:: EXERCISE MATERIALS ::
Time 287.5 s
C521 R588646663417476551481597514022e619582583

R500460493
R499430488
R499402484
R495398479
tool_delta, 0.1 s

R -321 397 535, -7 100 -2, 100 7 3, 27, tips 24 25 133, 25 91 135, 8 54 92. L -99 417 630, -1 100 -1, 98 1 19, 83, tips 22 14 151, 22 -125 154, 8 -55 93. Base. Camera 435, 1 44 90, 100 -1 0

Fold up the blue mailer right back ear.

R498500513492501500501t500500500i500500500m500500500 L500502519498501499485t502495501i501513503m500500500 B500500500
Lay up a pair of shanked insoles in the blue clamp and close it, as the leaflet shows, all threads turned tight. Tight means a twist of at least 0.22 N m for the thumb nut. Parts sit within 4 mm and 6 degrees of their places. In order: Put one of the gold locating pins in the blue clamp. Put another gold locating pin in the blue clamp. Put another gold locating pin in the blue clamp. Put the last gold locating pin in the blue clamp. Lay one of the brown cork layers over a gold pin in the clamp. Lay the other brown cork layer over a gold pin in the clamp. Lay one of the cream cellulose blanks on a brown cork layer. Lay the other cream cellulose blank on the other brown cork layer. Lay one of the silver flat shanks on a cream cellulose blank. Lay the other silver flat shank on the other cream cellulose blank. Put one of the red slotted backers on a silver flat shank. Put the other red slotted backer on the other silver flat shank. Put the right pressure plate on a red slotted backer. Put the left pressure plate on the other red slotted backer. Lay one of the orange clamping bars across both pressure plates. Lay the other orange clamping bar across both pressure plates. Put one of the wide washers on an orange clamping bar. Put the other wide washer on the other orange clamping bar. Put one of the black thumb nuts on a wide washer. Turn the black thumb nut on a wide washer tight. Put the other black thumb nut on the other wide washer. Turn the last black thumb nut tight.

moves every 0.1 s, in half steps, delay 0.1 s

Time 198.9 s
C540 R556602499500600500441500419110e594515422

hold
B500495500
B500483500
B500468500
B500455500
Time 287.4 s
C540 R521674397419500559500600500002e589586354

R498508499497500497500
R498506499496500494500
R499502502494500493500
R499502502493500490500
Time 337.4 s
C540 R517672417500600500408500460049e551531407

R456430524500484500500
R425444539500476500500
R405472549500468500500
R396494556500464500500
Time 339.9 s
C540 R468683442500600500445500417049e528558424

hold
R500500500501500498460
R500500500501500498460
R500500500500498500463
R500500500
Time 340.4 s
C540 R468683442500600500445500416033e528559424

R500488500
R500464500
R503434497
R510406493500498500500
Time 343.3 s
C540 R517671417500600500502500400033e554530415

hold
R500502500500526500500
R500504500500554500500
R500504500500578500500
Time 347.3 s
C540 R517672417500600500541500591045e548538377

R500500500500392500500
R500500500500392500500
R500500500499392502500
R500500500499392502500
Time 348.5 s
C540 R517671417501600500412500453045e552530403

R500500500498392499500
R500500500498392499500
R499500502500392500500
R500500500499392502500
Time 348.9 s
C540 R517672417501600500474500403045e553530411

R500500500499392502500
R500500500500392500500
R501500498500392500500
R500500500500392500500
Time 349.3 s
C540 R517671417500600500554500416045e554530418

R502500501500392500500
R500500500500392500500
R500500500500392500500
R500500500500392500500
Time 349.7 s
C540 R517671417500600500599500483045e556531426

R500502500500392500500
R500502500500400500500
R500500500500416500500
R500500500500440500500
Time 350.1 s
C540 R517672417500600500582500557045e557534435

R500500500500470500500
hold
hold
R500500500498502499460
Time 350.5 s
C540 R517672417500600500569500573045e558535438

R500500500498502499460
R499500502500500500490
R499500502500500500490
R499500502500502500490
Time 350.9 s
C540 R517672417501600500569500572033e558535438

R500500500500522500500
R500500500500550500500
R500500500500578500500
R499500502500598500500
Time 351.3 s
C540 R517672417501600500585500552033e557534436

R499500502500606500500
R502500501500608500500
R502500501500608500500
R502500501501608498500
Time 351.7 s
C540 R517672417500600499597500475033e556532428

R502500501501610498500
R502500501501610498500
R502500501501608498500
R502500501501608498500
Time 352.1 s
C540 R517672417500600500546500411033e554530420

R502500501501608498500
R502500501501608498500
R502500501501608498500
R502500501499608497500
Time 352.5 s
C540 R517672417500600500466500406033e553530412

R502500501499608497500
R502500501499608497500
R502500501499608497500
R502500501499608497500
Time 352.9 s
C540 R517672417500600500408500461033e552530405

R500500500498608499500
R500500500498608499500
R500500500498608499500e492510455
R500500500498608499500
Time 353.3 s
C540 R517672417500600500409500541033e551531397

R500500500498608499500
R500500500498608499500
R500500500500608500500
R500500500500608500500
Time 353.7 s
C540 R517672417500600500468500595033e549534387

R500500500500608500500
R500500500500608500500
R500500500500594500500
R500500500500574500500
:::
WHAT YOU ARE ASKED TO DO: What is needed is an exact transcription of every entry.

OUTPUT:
Time 287.5 s
C521 R588646663417476551481597514022e619582583

R500460493
R499430488
R499402484
R495398479
tool_delta, 0.1 s

R -321 397 535, -7 100 -2, 100 7 3, 27, tips 24 25 133, 25 91 135, 8 54 92. L -99 417 630, -1 100 -1, 98 1 19, 83, tips 22 14 151, 22 -125 154, 8 -55 93. Base. Camera 435, 1 44 90, 100 -1 0

Fold up the blue mailer right back ear.

R498500513492501500501t500500500i500500500m500500500 L500502519498501499485t502495501i501513503m500500500 B500500500
Lay up a pair of shanked insoles in the blue clamp and close it, as the leaflet shows, all threads turned tight. Tight means a twist of at least 0.22 N m for the thumb nut. Parts sit within 4 mm and 6 degrees of their places. In order: Put one of the gold locating pins in the blue clamp. Put another gold locating pin in the blue clamp. Put another gold locating pin in the blue clamp. Put the last gold locating pin in the blue clamp. Lay one of the brown cork layers over a gold pin in the clamp. Lay the other brown cork layer over a gold pin in the clamp. Lay one of the cream cellulose blanks on a brown cork layer. Lay the other cream cellulose blank on the other brown cork layer. Lay one of the silver flat shanks on a cream cellulose blank. Lay the other silver flat shank on the other cream cellulose blank. Put one of the red slotted backers on a silver flat shank. Put the other red slotted backer on the other silver flat shank. Put the right pressure plate on a red slotted backer. Put the left pressure plate on the other red slotted backer. Lay one of the orange clamping bars across both pressure plates. Lay the other orange clamping bar across both pressure plates. Put one of the wide washers on an orange clamping bar. Put the other wide washer on the other orange clamping bar. Put one of the black thumb nuts on a wide washer. Turn the black thumb nut on a wide washer tight. Put the other black thumb nut on the other wide washer. Turn the last black thumb nut tight.

moves every 0.1 s, in half steps, delay 0.1 s

Time 198.9 s
C540 R556602499500600500441500419110e594515422

hold
B500495500
B500483500
B500468500
B500455500
Time 287.4 s
C540 R521674397419500559500600500002e589586354

R498508499497500497500
R498506499496500494500
R499502502494500493500
R499502502493500490500
Time 337.4 s
C540 R517672417500600500408500460049e551531407

R456430524500484500500
R425444539500476500500
R405472549500468500500
R396494556500464500500
Time 339.9 s
C540 R468683442500600500445500417049e528558424

hold
R500500500501500498460
R500500500501500498460
R500500500500498500463
R500500500
Time 340.4 s
C540 R468683442500600500445500416033e528559424

R500488500
R500464500
R503434497
R510406493500498500500
Time 343.3 s
C540 R517671417500600500502500400033e554530415

hold
R500502500500526500500
R500504500500554500500
R500504500500578500500
Time 347.3 s
C540 R517672417500600500541500591045e548538377

R500500500500392500500
R500500500500392500500
R500500500499392502500
R500500500499392502500
Time 348.5 s
C540 R517671417501600500412500453045e552530403

R500500500498392499500
R500500500498392499500
R499500502500392500500
R500500500499392502500
Time 348.9 s
C540 R517672417501600500474500403045e553530411

R500500500499392502500
R500500500500392500500
R501500498500392500500
R500500500500392500500
Time 349.3 s
C540 R517671417500600500554500416045e554530418

R502500501500392500500
R500500500500392500500
R500500500500392500500
R500500500500392500500
Time 349.7 s
C540 R517671417500600500599500483045e556531426

R500502500500392500500
R500502500500400500500
R500500500500416500500
R500500500500440500500
Time 350.1 s
C540 R517672417500600500582500557045e557534435

R500500500500470500500
hold
hold
R500500500498502499460
Time 350.5 s
C540 R517672417500600500569500573045e558535438

R500500500498502499460
R499500502500500500490
R499500502500500500490
R499500502500502500490
Time 350.9 s
C540 R517672417501600500569500572033e558535438

R500500500500522500500
R500500500500550500500
R500500500500578500500
R499500502500598500500
Time 351.3 s
C540 R517672417501600500585500552033e557534436

R499500502500606500500
R502500501500608500500
R502500501500608500500
R502500501501608498500
Time 351.7 s
C540 R517672417500600499597500475033e556532428

R502500501501610498500
R502500501501610498500
R502500501501608498500
R502500501501608498500
Time 352.1 s
C540 R517672417500600500546500411033e554530420

R502500501501608498500
R502500501501608498500
R502500501501608498500
R502500501499608497500
Time 352.5 s
C540 R517672417500600500466500406033e553530412

R502500501499608497500
R502500501499608497500
R502500501499608497500
R502500501499608497500
Time 352.9 s
C540 R517672417500600500408500461033e552530405

R500500500498608499500
R500500500498608499500
R500500500498608499500e492510455
R500500500498608499500
Time 353.3 s
C540 R517672417500600500409500541033e551531397

R500500500498608499500
R500500500498608499500
R500500500500608500500
R500500500500608500500
Time 353.7 s
C540 R517672417500600500468500595033e549534387

R500500500500608500500
R500500500500608500500
R500500500500594500500
R500500500500574500500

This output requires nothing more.